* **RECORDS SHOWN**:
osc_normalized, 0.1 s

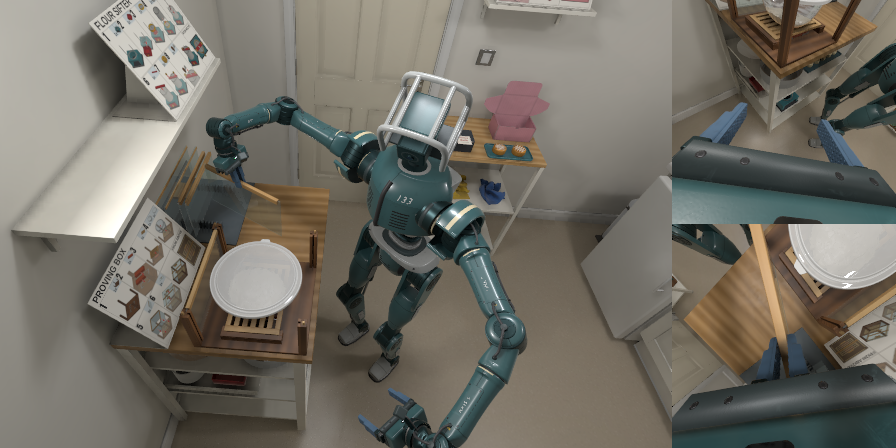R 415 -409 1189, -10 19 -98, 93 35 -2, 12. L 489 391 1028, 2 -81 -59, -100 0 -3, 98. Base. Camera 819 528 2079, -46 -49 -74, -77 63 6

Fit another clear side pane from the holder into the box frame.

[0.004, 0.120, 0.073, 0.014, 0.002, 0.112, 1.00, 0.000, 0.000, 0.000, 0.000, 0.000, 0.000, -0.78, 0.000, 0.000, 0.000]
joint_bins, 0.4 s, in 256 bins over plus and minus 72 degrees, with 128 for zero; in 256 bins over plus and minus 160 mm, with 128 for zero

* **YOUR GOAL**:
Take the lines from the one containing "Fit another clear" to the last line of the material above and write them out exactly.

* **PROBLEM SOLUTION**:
Fit another clear side pane from the holder into the box frame.

[0.004, 0.120, 0.073, 0.014, 0.002, 0.112, 1.00, 0.000, 0.000, 0.000, 0.000, 0.000, 0.000, -0.78, 0.000, 0.000, 0.000]
joint_bins, 0.4 s, in 256 bins over plus and minus 72 degrees, with 128 for zero; in 256 bins over plus and minus 160 mm, with 128 for zero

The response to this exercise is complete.